18. In Kandula Radhakrishna Rao and Ors. v. The Province of Madras  3 S.T.C. 121 a commission agent's business was examined with reference to the definitions of dealer and sale and it was expressed thus at page 135 :
In the case of a commission agent, the accepted mercantile practice is that he has control over or possession of the goods and he has the authority from the owner of the goods to pass the property in and title to the goods. If this is so, undoubtedly when a commission agent sells goods belonging to his principal with his authority and consent and without disclosing to the buyer the name of the owner, there is certainly a transfer of property in the goods from the commission agent to the buyer. A business which consists in such transactions can properly be described as a business of selling goods.... A commission agent doing this kind of business would, in my opinion, fall within the definition of dealer in the Sales Tax Act.
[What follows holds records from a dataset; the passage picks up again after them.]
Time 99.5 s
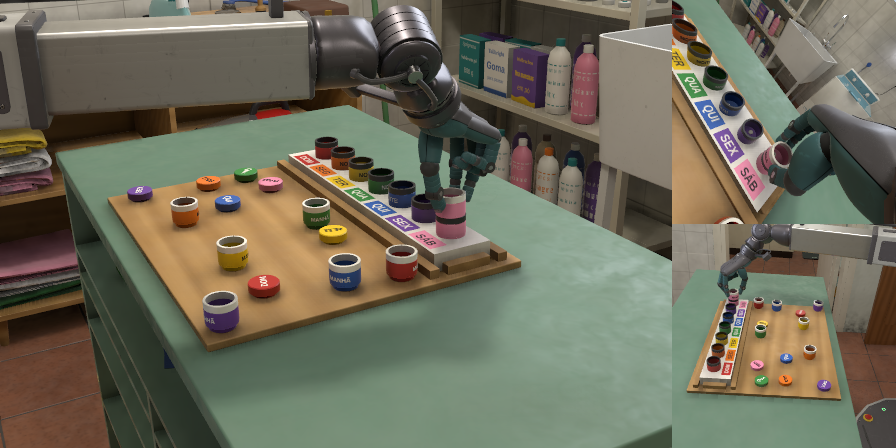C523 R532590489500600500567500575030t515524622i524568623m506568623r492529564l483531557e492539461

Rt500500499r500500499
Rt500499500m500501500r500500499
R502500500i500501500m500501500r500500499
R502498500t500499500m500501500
19. Sri Srinivasamurthy next contended that even otherwise the sales of gur for excess prices could not have been the normal course of the business of the society. This contention was answered by the Division Bench in Co-operative Marketing Society, Anakapalle, by Secretary, Atchanaidu v. Pentakota Sriramulu and Anr. (1960) 1 An. W.R. 57 at p. 61 thus :
To the extent that the commission bore only on the control price, it is not disputed that it was business. But what is urged is that when the society collected commission on price in excess of the controlled price, it ceased to be business.
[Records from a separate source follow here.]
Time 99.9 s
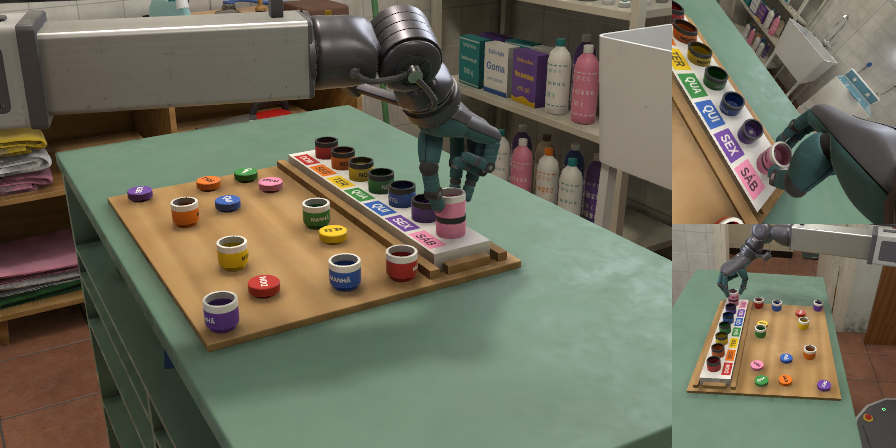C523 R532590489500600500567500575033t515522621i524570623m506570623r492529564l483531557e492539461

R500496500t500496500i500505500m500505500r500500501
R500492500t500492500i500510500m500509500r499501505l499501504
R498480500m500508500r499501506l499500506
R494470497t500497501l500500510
We do not think there is any force in this argument. The expression 'business' is a term of wide connotation. It is only in the course of business that higher commission was earned by the society. That does not have the effect of converting business into something which cannot be described as business.
20. Further comment is therefore unnecessary.
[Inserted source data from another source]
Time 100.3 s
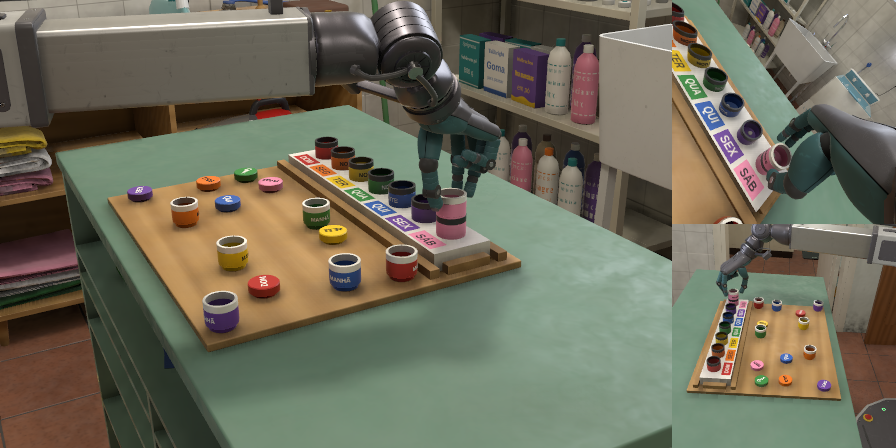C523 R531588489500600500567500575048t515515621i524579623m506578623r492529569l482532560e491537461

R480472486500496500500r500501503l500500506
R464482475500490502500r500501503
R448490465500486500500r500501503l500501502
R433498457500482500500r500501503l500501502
21. Next it was contended that jaggery was agricultural produce which had to be excluded from the turnover under Section 2(i) of the Act. This contention cannot possibly be supported as it is opposed to the Division Bench ruling in K. P. Vaidyanatha Iyer v. The State of Madras  5 S.T.C. 94 wherein it was held that the sale of jaggery was not sale of agricultural produce within the meaning of the definition of 'turnover' in Section 2(i) of the Act.
22. The last contention was that there was no violation of the conditions of the licence. But this contention was advanced on the pleas that the society was not a dealer, that the transactions were not sales by the society and that the society had not itself carried on the business. As we have found these pleas untenable, the contention that there was no violation of the conditions of the licence fails. The Tribunal has set out the conditions of the licence and which of the conditions were contravened. It is not urged that the conditions of the licence were not violated on the facts found by the Tribunal.
23. The result is that these two Tax Revision cases fail and are dismissed with costs, one set. Advocate's fee Rs. 150.